HUMOR

Atlantes


Este era un alemán que nunca en su vida había pedido prestado dinero, y un francés que nunca en su vida había prestado dinero.
Un día estos 2 se encuentran en una tienda, se hacen amigos y el alemán le pide prestado dinero al francés, este aceptó, y decidieron que el alemán se lo abonara a una cuenta de banco.
Pasaron muchos años, y el alemán no le pagaba al francés, pero un día, se encontraron en la calle.
El francés, con una pistola, empezó a gritar:
¡Si no me pagas te mato!
Y el alemán corrió para esconderse y llegó a una cantina atendida por un atlante.
El francés lo encontró, pero como el alemán no tenía dinero dijo: ¡Ni muerto te pago!, y se disparó
A lo que el francés contestó:
¡Aunque sea, pero en el infierno me pagas!, y también se disparó. Anonadado el atlante dice:
¡Hombre! ¡Yo por nada del mundo me pierdo esta pelea!, y se dispara.

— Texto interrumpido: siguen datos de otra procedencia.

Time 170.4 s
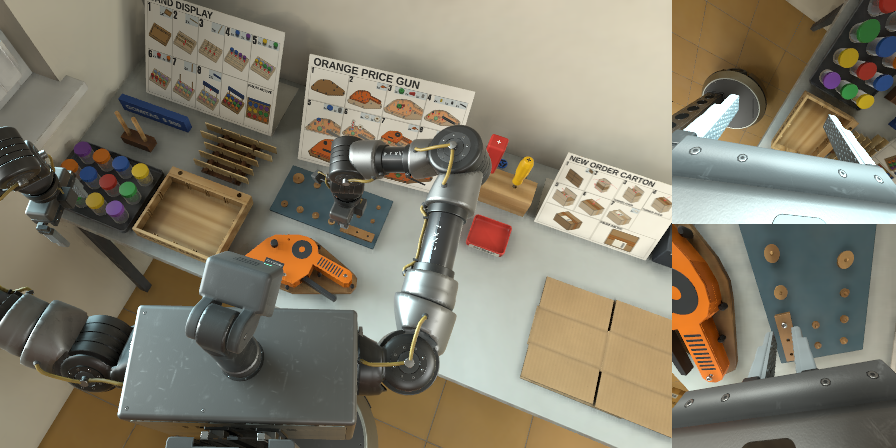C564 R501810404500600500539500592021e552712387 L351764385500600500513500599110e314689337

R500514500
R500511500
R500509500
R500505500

Un atlante entra en una ferretería y pide un litro de pintura verde para pintar a su canario.
¿Qué? va a pintar de verde a su canario. ¡Está usted loco ?
No... es que no me gusta su color.
Pero no ve que lo va a matar?
¡Que va, hombre!
Pues yo le digo que sí. ¿Nos apostamos 300 euros?
Bien, apostamos eso entonces.
Al cabo de un par de días, el gallego vuelve a la ferretería con cara triste y le da los 300 euros al dependiente.
Y, ¿lo mató al pintarlo?
Pues no, se murió mientras intentaba quitarle la pintura antigua con la espátula...




¿Cómo reconoces la moto de un atlante?
Porque tiene aire acondicionado y cenicero.











Esta era una vez dos atlantes que iban en camioneta a gran velocidad en el bosque, entonces uno le dice al otro:
Oye Venancio, ¿ya viste qué rápido van los árboles?
Sí, de regreso nos venimos en árbol.




Esta era una vez una reunión de astronautas y vienen los astronautas rusos y dicen:
Nosotros vamos a ir a la luna.
Y todo el público grito:
¡Ehh!
Luego vinieron los astronautas americanos y dijeron:
Nosotros vamos a ir a Júpiter.
Y todo el público gritó:
¡Ehh!
Luego vino un astronauta atlante y dijo:
Yo, yo voy a ir al sol.
Todo el público le cuestionó cómo iba a ir al sol, si iba, se iba a quemar.
Y él le contestó:
¡Cómo me voy a quemar, si voy a ir de noche!